Processing fee - The lender will charge a processing fee of $100 to $400. This fee covers the lender's overhead for doing the paperwork for the loan process.
Loan application fee - Some lenders will not charge a fee for this. Other lenders will charge a price up to $500.
Pre-paid interest - Buyers begin paying interest on the date the mortgage closes. The pre-paid interest period runs from the closing date through the end of that same month.
Tax and insurance escrow - Lender's usually require a tax and insurance reserve of 2-3 months (one third to one half) for the escrow account. This is to cover the property tax and homeowner's insurance for the home.
Tax escrow service fee - Lenders charge a small fee to set up the tax escrow account. The fee ranges from $40 to $100.
Title insurance fee - The buyer usually gets to pay the premium for the seller's title insurance policy. The cost varies with the purchase price of the home you are buying. The cost will likely be in the $200 to $500 range.
Title endorsements - Lenders require special endorsements to the title for certain types of property and mortgages.. Examples of special endorsements are adjustable rate mortgage endorsements, condominiums endorsements and environmental lien endorsements.
Title fees - These are fees paid to the title company for processing the title report, etc. The fees range in price from $200 to $500. They can even exceed the top of the range in certain circumstances.
Title insurance - Buyers also need a title insurance policy. These vary in range from $200 to in excess of $1000.
Recording fees - These fees are paid for the recording of the deed and mortgage and cost $25 to $75 for each document recorded.

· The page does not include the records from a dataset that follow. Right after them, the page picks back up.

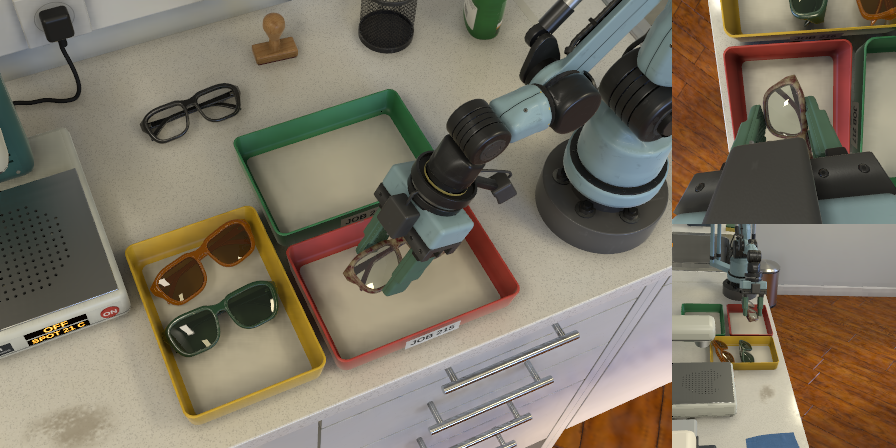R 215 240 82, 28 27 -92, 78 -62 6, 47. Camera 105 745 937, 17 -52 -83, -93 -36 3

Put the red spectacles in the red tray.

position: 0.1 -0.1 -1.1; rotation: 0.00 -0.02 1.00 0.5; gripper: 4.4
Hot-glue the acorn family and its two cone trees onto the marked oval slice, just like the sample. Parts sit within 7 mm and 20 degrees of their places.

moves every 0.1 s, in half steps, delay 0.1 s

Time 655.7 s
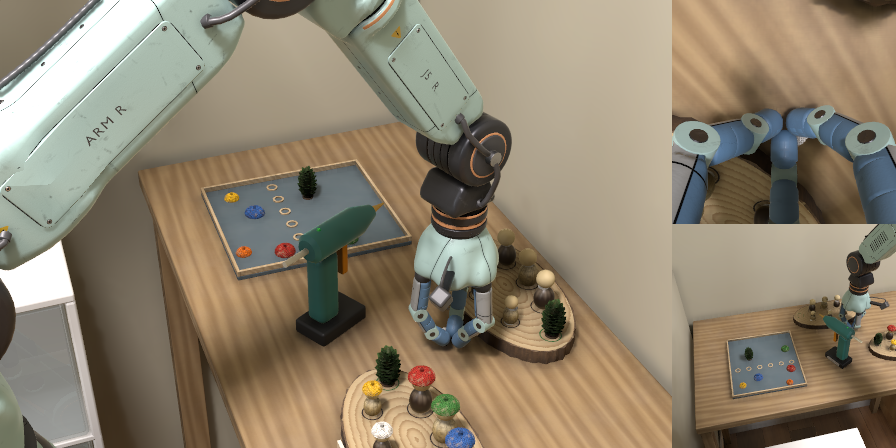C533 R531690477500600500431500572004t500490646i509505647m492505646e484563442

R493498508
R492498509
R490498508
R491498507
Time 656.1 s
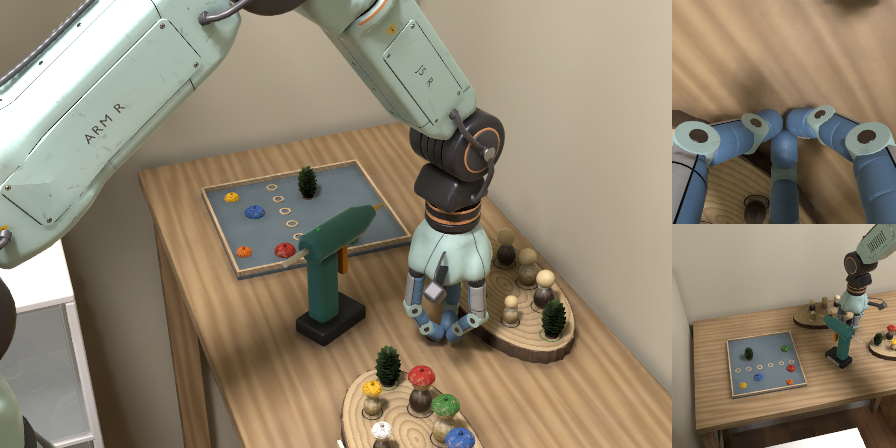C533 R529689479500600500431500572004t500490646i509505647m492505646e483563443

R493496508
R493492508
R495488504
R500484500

Move-in fees - Condominiums usually charge a move-in fee. These fees vary greatly and can be as little as $50 or as much as $500.
Condo/Co-op fees - Condominiums and co-ops may charge fees for things such as credit checks, association transfers and building deposits.

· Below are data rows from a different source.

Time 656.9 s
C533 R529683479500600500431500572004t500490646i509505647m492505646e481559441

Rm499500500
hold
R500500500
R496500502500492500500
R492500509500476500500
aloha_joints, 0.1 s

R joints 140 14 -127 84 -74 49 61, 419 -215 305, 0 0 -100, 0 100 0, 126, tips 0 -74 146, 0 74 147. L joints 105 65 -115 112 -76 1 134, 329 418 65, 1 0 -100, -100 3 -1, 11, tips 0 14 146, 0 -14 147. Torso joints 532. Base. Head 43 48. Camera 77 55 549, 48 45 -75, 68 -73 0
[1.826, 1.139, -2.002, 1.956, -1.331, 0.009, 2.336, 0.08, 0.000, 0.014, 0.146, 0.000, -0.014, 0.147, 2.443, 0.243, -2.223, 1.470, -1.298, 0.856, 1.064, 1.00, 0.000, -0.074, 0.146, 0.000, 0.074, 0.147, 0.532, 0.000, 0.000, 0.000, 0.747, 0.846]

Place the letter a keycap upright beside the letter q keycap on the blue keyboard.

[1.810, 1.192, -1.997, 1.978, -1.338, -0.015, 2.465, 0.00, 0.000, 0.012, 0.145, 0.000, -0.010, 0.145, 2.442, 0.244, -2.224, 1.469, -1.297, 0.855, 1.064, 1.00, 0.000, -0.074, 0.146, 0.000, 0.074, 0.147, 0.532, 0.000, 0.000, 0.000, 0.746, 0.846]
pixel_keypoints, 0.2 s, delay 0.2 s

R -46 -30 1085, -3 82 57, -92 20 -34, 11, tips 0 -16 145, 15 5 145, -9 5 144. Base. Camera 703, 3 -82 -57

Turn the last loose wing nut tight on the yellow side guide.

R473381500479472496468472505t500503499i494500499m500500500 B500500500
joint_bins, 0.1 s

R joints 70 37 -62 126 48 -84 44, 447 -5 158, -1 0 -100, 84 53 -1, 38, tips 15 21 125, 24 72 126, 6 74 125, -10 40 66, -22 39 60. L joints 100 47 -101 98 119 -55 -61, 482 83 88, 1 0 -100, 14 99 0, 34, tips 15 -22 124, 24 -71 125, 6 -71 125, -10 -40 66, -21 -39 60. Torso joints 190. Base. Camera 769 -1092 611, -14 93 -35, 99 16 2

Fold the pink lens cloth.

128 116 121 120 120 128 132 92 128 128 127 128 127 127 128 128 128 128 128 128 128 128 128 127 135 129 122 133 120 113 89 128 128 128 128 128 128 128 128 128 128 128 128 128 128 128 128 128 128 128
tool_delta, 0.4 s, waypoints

Flood certification fee - Lenders have to determine whether the home you are buying is in a flood zone for insurance purposes. This fee costs $10 to $50.
Excise taxes - These are paid to your local government. Some governments charge a flat fee while others charge a percentage based on the sale price of your home. These taxes vary too much from area to area to accurately list here.
Fees will vary depending on the lender, title company, location of the property, amount of loan, and type of loan. We've provided some examples of closing costs so you can see an approximation of how much closing costs might be.